Capítulo II R EVISÃO DA L ITERATURA
2.2 A DOLESCÊNCIA E BEM ‐ ESTAR
2.2.2 Estatuto socioeconómico
O nível ou estatuto socioeconómico (ESE: socioeconomic status – SES) refere‐se, geralmente, à estratificação da população a partir de factores como a profissão, rendimentos, prestígio social, instrução e grupo de afiliação, assumindo‐se, assim, como uma medida de natureza descritiva (Mota & Sallis, 2002).

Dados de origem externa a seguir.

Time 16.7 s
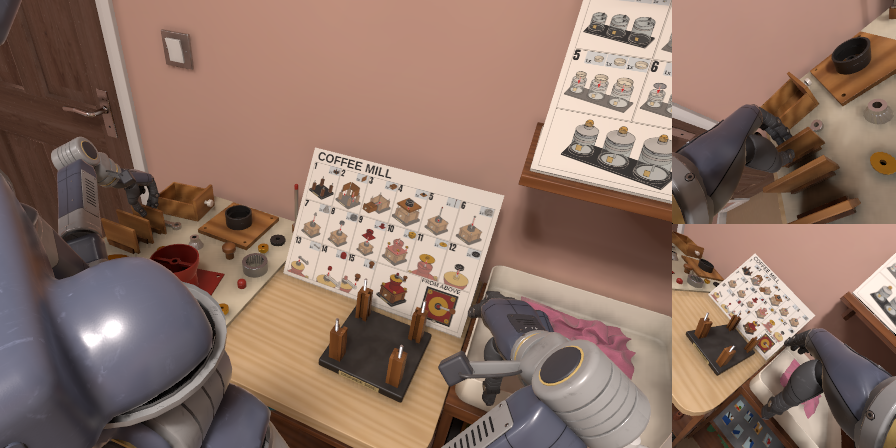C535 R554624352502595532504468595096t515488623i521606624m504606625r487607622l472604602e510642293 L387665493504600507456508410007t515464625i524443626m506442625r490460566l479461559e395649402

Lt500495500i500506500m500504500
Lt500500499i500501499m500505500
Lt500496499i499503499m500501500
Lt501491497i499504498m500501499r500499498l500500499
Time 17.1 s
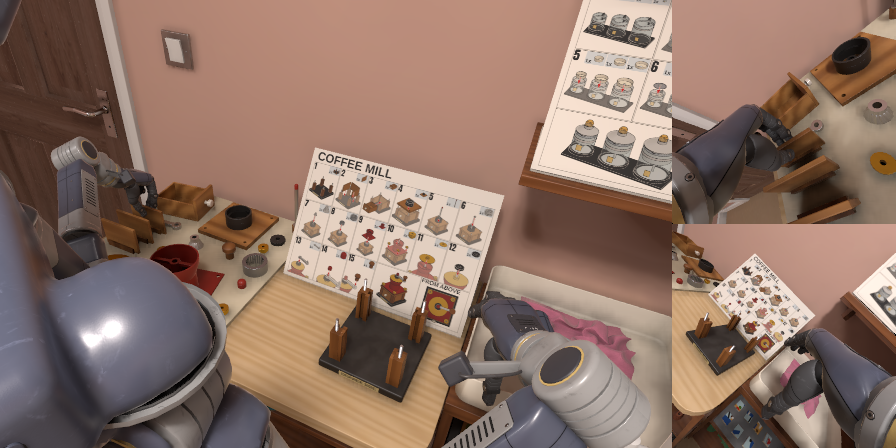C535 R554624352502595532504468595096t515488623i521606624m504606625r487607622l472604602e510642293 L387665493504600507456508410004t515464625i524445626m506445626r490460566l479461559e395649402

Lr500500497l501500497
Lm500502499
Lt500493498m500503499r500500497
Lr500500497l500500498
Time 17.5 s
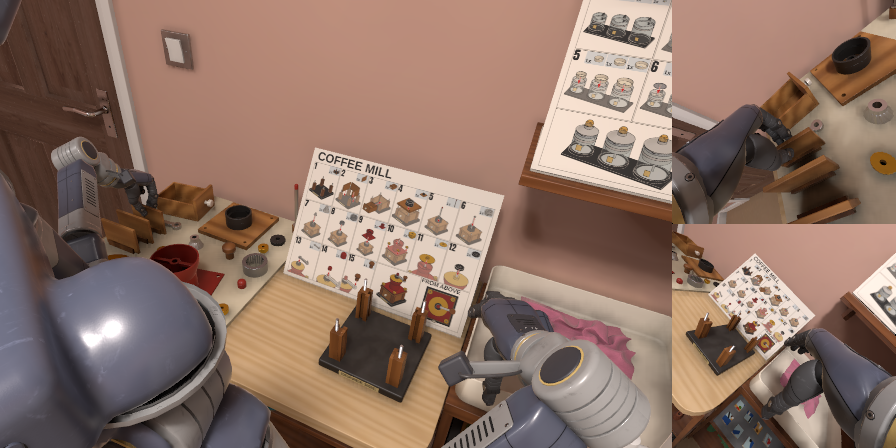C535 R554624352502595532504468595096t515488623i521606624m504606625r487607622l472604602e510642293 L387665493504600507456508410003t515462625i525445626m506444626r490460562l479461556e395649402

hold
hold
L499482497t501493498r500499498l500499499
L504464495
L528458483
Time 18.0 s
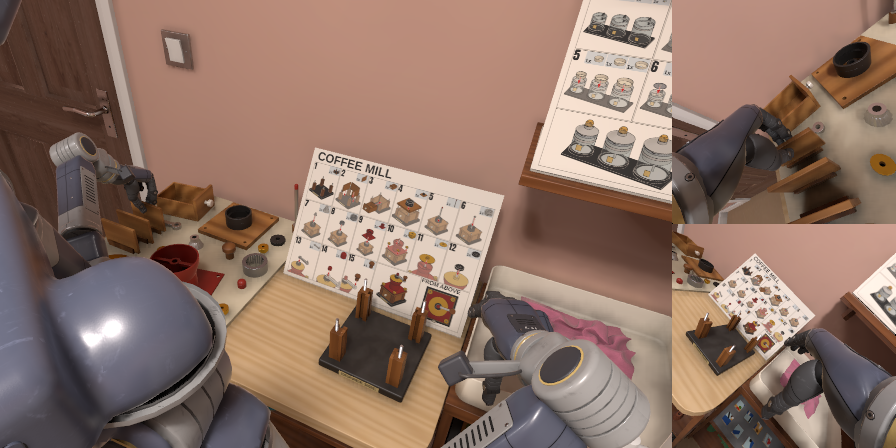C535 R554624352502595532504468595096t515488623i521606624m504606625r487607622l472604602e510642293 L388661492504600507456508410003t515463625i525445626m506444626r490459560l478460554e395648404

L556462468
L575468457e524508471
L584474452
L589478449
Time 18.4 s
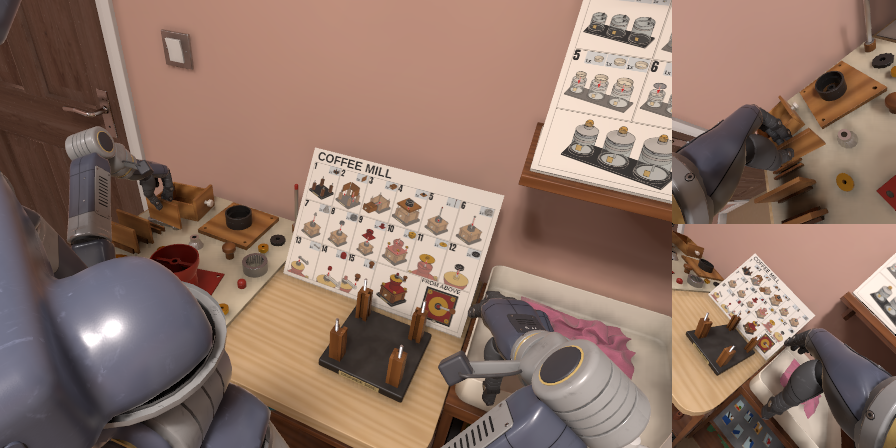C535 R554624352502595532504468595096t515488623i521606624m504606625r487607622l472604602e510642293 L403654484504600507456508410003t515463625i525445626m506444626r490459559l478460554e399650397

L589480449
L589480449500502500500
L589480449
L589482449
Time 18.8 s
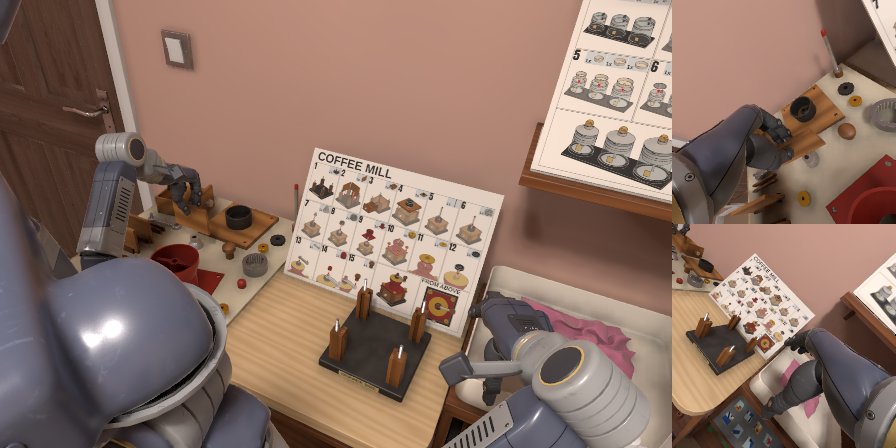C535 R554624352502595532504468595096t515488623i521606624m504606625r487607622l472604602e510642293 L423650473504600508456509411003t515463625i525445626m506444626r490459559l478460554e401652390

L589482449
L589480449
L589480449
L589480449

Usualmente, é avaliado através da medida isolada ou combinada do nível educacional, ocupação laboral e/ou rendimentos (Sallis, Broyles, Frank‐Spohrer, Berry, Davis & Nader, 1995), pelo que quando considerada na investigação em crianças e adolescentes, é frequentemente reportada como uma avaliação indirecta (i.e., não permite estimar directamente os seus recursos económicos, mas sim, perceber a sua situação familiar). Assim, o SES parece ser um importante factor de influência da saúde e bem‐estar dos indivíduos, na medida em que condiciona e reflecte as experiências da exposição a um vasto conjunto de dificuldades e factores de risco adversos ao desenvolvimento humano (Huurre, Aro & Rahkonen, 2003; Teixeira & Correia, 2002).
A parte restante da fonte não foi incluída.